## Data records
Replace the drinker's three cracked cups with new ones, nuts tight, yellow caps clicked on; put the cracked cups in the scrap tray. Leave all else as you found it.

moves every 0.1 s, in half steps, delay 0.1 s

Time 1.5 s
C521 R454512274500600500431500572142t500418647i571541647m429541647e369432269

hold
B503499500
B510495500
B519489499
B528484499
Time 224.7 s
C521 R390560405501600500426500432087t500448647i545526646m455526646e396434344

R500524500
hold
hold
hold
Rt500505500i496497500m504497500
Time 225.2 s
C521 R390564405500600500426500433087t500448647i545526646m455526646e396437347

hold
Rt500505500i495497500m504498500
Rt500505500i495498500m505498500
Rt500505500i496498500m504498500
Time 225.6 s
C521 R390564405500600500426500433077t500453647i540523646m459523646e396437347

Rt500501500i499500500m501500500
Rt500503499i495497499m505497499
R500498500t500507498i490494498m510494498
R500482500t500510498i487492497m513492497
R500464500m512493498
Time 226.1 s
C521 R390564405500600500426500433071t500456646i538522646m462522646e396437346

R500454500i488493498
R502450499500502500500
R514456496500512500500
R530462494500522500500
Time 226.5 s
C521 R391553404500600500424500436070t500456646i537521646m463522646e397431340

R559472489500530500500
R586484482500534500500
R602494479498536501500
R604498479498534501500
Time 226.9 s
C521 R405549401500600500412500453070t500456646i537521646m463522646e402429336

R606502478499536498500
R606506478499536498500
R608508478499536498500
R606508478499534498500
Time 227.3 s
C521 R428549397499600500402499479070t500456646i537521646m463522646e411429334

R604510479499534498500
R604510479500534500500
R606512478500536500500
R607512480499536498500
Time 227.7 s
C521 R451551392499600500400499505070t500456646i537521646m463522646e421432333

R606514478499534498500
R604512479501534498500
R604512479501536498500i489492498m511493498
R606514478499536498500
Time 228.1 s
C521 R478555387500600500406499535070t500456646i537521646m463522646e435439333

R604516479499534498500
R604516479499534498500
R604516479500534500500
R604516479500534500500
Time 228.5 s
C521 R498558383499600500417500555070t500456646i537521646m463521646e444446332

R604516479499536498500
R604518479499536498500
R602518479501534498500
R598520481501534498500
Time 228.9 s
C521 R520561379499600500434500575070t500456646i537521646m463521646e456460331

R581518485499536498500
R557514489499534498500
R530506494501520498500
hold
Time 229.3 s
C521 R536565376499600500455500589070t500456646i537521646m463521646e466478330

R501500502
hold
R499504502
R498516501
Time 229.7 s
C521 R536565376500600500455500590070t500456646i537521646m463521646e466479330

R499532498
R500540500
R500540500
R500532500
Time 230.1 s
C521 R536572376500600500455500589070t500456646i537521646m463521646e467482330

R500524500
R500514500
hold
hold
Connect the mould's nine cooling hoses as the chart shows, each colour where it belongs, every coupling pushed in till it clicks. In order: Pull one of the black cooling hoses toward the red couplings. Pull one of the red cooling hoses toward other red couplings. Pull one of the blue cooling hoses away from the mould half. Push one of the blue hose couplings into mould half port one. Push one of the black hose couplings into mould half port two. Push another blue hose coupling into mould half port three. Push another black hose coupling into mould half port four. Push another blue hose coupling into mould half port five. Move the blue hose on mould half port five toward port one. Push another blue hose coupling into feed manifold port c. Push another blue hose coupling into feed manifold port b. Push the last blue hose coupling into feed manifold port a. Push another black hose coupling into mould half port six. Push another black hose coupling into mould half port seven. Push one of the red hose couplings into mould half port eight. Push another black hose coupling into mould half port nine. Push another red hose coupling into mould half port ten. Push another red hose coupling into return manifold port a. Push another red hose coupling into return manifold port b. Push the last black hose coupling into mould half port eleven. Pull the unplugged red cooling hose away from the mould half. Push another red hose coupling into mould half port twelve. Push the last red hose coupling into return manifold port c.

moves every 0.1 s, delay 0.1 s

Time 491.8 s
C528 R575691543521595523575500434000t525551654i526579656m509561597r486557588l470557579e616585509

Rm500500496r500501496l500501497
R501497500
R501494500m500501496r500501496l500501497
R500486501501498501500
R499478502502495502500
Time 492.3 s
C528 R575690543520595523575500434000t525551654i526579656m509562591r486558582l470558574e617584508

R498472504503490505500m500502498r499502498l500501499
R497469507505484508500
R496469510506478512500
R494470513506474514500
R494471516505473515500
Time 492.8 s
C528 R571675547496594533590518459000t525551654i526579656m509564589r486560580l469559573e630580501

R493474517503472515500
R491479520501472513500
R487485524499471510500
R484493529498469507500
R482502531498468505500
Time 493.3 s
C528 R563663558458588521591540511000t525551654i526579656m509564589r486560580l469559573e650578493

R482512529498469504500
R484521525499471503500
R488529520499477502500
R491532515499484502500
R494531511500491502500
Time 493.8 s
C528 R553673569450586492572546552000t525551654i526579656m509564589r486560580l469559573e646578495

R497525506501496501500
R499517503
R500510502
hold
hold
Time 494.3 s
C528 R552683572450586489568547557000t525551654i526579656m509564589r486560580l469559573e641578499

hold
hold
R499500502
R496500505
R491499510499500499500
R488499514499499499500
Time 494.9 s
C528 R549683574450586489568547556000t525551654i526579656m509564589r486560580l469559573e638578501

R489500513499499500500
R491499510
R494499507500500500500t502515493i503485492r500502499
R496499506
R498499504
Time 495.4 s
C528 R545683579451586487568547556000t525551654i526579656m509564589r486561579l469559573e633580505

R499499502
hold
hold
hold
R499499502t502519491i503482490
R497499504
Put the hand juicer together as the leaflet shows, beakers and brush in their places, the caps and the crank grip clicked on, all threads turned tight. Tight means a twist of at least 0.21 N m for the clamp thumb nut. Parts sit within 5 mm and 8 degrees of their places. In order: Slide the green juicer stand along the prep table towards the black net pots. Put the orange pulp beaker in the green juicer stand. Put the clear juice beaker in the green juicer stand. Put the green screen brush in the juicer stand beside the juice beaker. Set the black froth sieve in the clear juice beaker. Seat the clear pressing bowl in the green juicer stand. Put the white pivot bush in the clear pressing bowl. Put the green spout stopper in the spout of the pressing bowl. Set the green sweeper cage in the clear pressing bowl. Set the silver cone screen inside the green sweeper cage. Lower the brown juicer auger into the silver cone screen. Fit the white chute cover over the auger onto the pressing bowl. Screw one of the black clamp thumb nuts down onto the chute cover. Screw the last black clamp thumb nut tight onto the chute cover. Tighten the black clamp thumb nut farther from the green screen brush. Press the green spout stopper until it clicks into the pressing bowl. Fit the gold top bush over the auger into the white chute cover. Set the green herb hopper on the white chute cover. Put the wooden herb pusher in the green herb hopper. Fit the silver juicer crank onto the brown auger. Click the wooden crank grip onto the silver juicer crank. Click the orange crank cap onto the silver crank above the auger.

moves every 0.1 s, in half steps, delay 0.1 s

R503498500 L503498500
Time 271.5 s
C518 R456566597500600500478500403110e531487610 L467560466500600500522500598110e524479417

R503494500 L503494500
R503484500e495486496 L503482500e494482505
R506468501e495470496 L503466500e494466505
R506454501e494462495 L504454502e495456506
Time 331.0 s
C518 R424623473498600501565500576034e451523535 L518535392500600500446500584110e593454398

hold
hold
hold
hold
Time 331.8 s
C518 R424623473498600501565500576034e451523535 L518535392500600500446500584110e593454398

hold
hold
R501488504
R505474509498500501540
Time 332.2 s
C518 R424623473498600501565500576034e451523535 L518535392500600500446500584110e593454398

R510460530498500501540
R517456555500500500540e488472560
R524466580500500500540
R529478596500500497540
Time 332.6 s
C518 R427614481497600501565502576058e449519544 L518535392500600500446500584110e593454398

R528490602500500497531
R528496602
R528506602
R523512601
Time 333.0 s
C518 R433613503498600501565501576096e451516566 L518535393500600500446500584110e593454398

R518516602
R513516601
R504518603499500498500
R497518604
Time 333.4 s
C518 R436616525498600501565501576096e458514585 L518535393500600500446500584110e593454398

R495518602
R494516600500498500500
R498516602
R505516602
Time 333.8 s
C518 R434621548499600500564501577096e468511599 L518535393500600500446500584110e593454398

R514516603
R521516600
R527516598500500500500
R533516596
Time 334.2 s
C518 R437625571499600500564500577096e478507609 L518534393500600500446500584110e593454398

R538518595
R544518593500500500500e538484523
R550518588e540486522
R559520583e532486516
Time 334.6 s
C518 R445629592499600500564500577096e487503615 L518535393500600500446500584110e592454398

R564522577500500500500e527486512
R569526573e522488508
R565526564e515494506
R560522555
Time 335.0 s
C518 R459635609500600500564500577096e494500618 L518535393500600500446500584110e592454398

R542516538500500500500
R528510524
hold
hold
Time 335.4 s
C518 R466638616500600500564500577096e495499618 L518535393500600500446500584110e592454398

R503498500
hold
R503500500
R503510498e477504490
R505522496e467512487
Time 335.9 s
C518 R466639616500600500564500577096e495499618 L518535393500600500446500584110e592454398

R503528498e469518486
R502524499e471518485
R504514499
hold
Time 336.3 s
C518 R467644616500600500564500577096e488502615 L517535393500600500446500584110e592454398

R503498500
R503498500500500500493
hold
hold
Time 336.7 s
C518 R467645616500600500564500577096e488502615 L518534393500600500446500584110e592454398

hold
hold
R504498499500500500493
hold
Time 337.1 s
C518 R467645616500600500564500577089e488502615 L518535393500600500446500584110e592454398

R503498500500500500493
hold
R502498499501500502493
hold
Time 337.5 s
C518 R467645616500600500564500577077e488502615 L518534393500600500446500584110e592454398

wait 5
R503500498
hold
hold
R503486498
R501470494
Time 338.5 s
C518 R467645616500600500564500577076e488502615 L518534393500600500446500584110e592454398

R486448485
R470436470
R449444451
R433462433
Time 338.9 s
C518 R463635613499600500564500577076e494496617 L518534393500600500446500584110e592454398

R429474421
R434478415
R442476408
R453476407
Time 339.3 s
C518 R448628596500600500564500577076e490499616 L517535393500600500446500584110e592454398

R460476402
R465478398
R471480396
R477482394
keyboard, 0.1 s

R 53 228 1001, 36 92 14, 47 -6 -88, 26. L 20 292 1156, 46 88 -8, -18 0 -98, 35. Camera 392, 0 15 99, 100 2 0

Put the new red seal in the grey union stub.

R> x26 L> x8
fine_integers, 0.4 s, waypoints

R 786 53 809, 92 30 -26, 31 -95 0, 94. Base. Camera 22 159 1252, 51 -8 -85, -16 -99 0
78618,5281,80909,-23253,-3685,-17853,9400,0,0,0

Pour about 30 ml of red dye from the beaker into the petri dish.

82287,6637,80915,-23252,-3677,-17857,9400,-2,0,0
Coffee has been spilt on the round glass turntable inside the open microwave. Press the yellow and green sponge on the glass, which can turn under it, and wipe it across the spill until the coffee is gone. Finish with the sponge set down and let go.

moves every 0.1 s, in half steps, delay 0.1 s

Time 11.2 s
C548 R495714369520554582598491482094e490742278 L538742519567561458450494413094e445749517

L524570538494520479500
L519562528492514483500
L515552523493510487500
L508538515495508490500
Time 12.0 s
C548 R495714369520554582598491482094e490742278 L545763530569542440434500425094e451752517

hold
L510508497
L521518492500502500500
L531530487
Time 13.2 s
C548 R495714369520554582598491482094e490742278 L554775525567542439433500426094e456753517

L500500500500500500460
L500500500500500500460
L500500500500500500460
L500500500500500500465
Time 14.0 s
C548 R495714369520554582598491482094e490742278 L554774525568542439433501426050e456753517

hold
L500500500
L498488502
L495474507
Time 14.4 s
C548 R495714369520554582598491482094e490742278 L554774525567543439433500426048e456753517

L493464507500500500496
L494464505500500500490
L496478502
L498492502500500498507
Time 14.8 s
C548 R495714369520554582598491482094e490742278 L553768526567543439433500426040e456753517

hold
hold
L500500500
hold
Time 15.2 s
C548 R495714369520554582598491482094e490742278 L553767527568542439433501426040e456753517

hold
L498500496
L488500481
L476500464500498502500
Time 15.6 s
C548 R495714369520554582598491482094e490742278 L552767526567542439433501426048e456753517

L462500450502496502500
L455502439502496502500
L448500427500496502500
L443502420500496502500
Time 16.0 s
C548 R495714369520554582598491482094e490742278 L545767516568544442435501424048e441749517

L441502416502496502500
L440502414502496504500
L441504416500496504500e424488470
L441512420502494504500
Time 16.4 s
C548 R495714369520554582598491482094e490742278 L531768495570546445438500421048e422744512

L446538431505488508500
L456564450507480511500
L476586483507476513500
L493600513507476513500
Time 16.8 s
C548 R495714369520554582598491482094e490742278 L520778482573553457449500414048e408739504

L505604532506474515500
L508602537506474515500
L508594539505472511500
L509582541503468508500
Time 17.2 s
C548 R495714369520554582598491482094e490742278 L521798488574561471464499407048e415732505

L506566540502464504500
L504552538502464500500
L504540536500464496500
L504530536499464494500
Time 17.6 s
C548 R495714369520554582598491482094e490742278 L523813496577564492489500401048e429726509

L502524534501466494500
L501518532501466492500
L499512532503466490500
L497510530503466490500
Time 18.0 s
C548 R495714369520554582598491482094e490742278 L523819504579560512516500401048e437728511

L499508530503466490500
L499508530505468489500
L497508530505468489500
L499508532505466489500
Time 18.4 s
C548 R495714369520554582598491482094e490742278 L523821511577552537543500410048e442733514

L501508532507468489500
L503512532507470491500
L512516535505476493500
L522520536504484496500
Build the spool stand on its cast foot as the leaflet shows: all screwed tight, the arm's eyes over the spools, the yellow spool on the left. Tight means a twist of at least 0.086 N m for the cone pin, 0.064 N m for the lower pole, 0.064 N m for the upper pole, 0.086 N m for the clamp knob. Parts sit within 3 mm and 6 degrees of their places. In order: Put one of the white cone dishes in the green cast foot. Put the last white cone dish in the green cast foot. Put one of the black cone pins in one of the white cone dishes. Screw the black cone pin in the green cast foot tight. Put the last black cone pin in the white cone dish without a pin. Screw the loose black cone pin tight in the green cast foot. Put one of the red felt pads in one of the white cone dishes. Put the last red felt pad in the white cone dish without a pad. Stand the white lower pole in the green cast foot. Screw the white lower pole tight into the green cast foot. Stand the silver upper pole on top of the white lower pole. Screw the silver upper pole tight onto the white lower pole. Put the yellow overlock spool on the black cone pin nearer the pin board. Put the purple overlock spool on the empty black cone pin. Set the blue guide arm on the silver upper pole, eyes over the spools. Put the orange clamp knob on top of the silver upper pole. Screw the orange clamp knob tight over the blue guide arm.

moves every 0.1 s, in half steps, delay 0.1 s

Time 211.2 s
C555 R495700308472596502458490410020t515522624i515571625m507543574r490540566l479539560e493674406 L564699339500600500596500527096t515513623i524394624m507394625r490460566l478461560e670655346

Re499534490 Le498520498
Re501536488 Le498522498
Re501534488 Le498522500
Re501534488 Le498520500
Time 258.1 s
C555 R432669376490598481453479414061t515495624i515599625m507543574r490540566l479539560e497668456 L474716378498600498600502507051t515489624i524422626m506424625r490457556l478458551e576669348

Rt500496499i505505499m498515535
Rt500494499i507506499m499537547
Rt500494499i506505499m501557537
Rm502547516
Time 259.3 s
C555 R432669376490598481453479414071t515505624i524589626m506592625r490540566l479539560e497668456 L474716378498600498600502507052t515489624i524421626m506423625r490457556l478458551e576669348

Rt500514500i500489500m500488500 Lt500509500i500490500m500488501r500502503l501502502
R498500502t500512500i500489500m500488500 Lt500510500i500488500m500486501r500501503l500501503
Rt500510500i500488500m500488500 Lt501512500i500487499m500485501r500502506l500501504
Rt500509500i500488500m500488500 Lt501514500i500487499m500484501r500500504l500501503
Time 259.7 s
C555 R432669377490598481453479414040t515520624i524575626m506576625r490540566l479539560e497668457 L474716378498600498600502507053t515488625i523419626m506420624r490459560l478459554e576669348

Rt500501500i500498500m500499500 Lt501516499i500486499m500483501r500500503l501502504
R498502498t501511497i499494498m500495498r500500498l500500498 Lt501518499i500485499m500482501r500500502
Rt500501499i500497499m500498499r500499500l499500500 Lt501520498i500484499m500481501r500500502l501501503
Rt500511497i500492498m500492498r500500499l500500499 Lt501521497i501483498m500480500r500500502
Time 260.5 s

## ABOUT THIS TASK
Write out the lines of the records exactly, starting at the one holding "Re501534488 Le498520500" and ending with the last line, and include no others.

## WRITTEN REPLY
Re501534488 Le498520500
Time 258.1 s
C555 R432669376490598481453479414061t515495624i515599625m507543574r490540566l479539560e497668456 L474716378498600498600502507051t515489624i524422626m506424625r490457556l478458551e576669348

Rt500496499i505505499m498515535
Rt500494499i507506499m499537547
Rt500494499i506505499m501557537
Rm502547516
Time 259.3 s
C555 R432669376490598481453479414071t515505624i524589626m506592625r490540566l479539560e497668456 L474716378498600498600502507052t515489624i524421626m506423625r490457556l478458551e576669348

Rt500514500i500489500m500488500 Lt500509500i500490500m500488501r500502503l501502502
R498500502t500512500i500489500m500488500 Lt500510500i500488500m500486501r500501503l500501503
Rt500510500i500488500m500488500 Lt501512500i500487499m500485501r500502506l500501504
Rt500509500i500488500m500488500 Lt501514500i500487499m500484501r500500504l500501503
Time 259.7 s
C555 R432669377490598481453479414040t515520624i524575626m506576625r490540566l479539560e497668457 L474716378498600498600502507053t515488625i523419626m506420624r490459560l478459554e576669348

Rt500501500i500498500m500499500 Lt501516499i500486499m500483501r500500503l501502504
R498502498t501511497i499494498m500495498r500500498l500500498 Lt501518499i500485499m500482501r500500502
Rt500501499i500497499m500498499r500499500l499500500 Lt501520498i500484499m500481501r500500502l501501503
Rt500511497i500492498m500492498r500500499l500500499 Lt501521497i501483498m500480500r500500502
Time 260.5 s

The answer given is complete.